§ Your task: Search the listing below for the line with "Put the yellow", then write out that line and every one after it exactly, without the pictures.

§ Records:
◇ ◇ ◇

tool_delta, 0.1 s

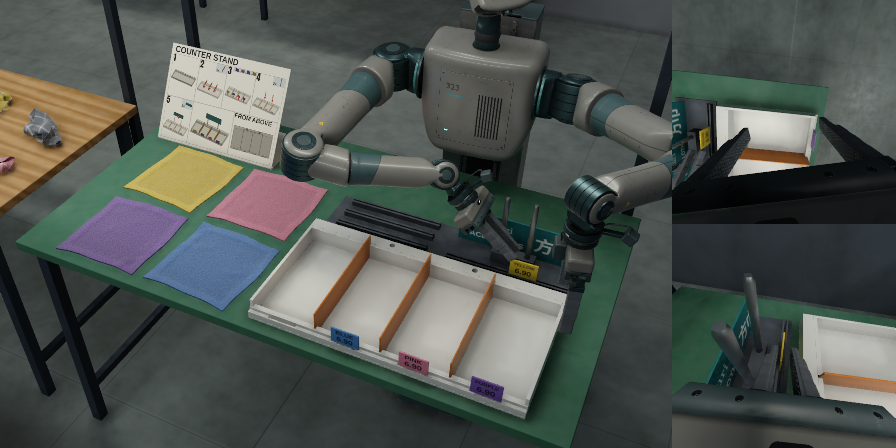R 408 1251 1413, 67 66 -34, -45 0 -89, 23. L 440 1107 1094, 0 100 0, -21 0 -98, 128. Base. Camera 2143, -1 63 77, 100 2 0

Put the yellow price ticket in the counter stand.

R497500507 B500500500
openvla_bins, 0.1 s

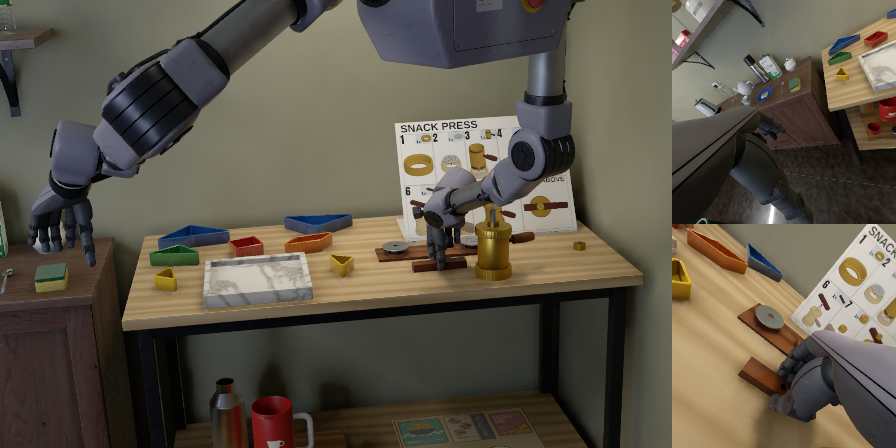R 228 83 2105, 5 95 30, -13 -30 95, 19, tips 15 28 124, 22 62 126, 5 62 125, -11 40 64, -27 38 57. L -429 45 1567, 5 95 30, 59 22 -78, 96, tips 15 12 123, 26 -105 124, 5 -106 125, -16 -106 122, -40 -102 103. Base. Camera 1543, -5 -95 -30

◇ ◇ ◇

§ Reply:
Put the yellow price ticket in the counter stand.

R497500507 B500500500
openvla_bins, 0.1 s

R 228 83 2105, 5 95 30, -13 -30 95, 19, tips 15 28 124, 22 62 126, 5 62 125, -11 40 64, -27 38 57. L -429 45 1567, 5 95 30, 59 22 -78, 96, tips 15 12 123, 26 -105 124, 5 -106 125, -16 -106 122, -40 -102 103. Base. Camera 1543, -5 -95 -30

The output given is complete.